High Sport’s Approach: redefine the top of the market.
Before High Sport launched there were “designer leggings”, but AURs typically topped out around $500-600. At the high end of the market you were paying for a logo, not quality. And the available options were strictly anchored in the gym.
There were also “designer pants” with AURs that exceeded $1,000 but again–consumers were paying for a logo. Designer RTW brands didn’t go all-in on engineering the most functional pant with the best fit.
The white space in the market? Pants that were both polished and functional. They took the “jeans that feel like a legging!” remit that plays so well in Middle America (for a reason!) and made it palatable for the elite.
Redefining the top of the market is almost never a bad idea. You just need the positioning and product feature development to back it up. Just ask La Mer, Dyson and Louboutin Beauty.
#3 Use Boutiques As A GTM Strategy
The Standard DTC Playbook: Use an eCommerce site and Meta Ads as your GTM strategy.
High Sport’s Approach: The brand launched in just three boutiques: A’maree’s in Newport Beach, Calf., Just One Eye in Los Angeles and Nuages in Aspen.
Zachary knew from her experience as a merchandiser that these boutiques catered to her target core customer. The boutiques’ owners had a direct relationship with many of their highest-spending clients, so they could provide product feedback in close to real time.
The upsides of this approach:
- The only major financial outlay was inventory production.
- The boutique owners’ enthusiasm for the product was its own validation mechanism.
- It allowed the brand to reach an audience that is typically too niche to target profitably on Meta.
Of course, Zachary was able to get High Sport stocked in these boutiques because she presumably had a decade+ working relationship with their buyers and owners.
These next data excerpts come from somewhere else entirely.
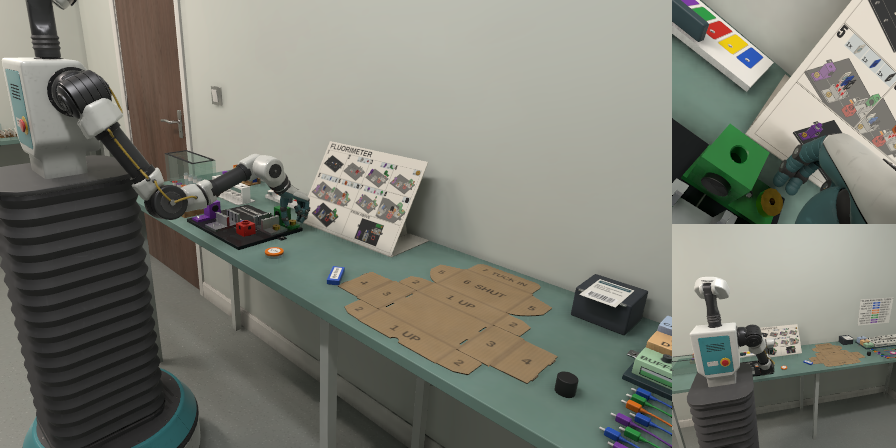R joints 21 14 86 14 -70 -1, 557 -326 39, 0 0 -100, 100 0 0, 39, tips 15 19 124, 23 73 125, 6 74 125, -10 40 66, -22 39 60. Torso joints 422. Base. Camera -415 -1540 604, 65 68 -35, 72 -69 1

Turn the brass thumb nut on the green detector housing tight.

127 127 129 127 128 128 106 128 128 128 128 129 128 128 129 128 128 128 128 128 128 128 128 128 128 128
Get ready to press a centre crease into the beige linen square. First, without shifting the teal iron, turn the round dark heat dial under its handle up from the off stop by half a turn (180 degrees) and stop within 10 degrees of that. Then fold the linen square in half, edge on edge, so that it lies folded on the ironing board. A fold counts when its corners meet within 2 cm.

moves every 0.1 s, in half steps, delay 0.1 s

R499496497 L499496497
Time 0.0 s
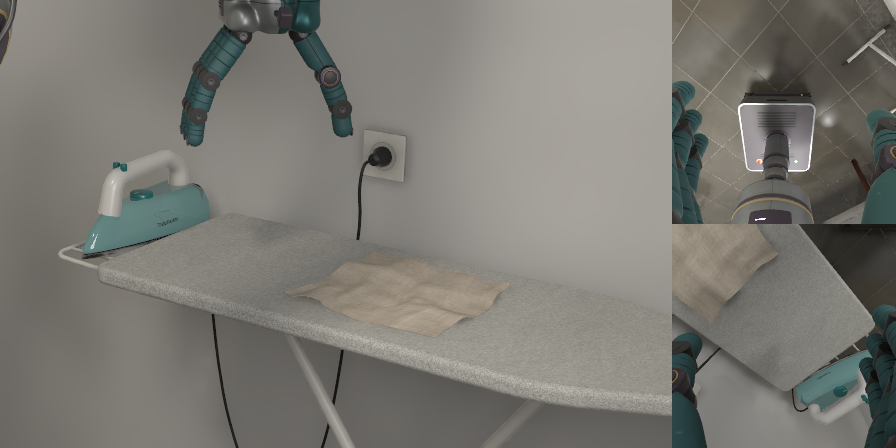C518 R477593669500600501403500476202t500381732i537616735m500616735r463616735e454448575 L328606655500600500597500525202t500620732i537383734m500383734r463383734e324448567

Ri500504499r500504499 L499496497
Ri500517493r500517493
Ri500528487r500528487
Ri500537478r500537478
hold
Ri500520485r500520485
YMMV.
#4 Don’t Get Your Hands Dirty With Marketing
The Standard DTC Playbook: The brand owns marketing, and performance marketing is one of the brand’s biggest expenses.
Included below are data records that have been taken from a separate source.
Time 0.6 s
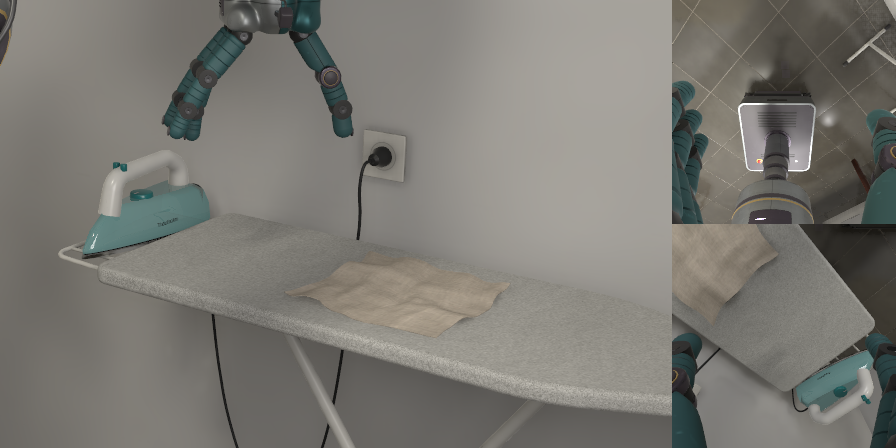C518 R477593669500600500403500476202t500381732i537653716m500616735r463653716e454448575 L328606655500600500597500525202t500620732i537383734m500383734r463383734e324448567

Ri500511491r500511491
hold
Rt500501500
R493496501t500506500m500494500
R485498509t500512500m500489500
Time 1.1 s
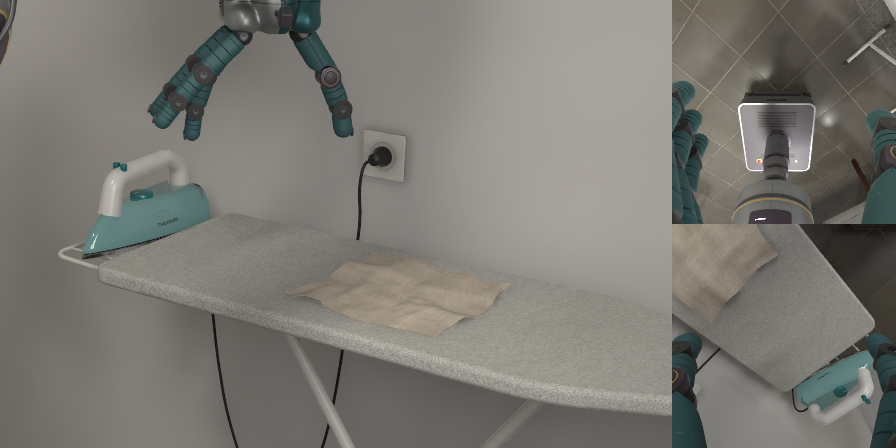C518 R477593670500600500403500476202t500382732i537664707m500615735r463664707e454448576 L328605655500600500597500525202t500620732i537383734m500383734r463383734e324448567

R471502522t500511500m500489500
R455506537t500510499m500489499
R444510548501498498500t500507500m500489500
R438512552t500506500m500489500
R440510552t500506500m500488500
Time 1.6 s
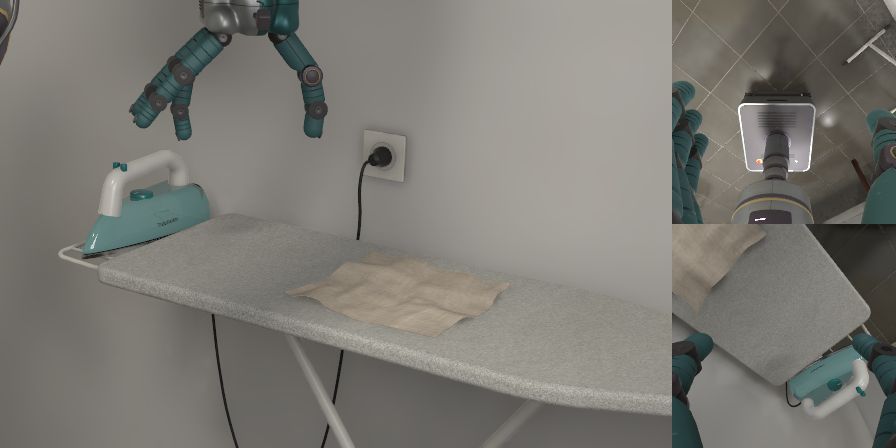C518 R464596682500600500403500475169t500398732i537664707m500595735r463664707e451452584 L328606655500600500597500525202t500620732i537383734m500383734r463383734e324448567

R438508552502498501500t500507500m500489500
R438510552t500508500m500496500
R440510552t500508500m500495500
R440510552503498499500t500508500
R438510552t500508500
High Sport’s Approach: Move in silence, and let your wholesale accounts do the marketing. High Sport leggings took off in the fashion newsletter/influencer affiliate community for two reasons:
- The brand’s wholesale accounts like Net-A-Porter offer fat affiliate commissions and a gifting program to select influencers.
- The brand’s GTM strategy and Zacharay’s industry bona fides reinforced High Sport’s reputation as a “high status brand”.
If you’re getting free Kick Flares, and you’re getting 40% of the sale of each pair of $860 Kick Flares, and possessing the Kick Flares signals that you are high status…it’s a no brainer to post.
BTW, these are the hidden mechanics behind a lot of brands that multiple folks in the “status” fashion influencer community all start to talk about simultaneously.
#5 Use eCom As A Demand Capture Channel
The Standard DTC Playbook: eCom is the primary channel. Meta Ads are used to capture in-market demand, and those shoppers convert online within 7 days of seeing an ad. Wholesale is used to build awareness (if at all).
High Sport’s Approach: High Sport launched its business in 2021, but didn’t launch its own eCommerce site until May 2024–nearly three years later.
For the majority of that first three years in business, the brand’s Kick Flares were almost impossible to order on demand. You had to sign up for a waitlist with one of their stockists and/or wait for a restock to drop.
Many of the brand’s core styles are available to order on demand on its eCom site, but new launches like gingham are sold out in many sizes.
Basically, instead of attempting to conjure demand from scratch, High Sport is using eCom as a vehicle for tapping pockets of existing demand that has been building up since the brand launched.
As far as I know they’re still not running any paid marketing directly. Cash flow must be popping.